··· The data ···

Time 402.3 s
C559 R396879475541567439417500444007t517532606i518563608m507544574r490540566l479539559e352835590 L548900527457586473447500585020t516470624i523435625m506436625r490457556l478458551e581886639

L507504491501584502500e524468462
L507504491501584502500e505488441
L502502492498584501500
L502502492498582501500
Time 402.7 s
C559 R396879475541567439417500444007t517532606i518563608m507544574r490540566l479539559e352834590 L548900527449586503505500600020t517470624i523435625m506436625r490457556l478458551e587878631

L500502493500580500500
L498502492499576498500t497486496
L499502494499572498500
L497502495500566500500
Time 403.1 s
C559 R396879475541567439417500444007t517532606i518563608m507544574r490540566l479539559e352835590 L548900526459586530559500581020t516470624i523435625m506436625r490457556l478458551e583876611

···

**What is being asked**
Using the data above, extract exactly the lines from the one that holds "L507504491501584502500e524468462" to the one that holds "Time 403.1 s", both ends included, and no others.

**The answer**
L507504491501584502500e524468462
L507504491501584502500e505488441
L502502492498584501500
L502502492498582501500
Time 402.7 s
C559 R396879475541567439417500444007t517532606i518563608m507544574r490540566l479539559e352834590 L548900527449586503505500600020t517470624i523435625m506436625r490457556l478458551e587878631

L500502493500580500500
L498502492499576498500t497486496
L499502494499572498500
L497502495500566500500
Time 403.1 s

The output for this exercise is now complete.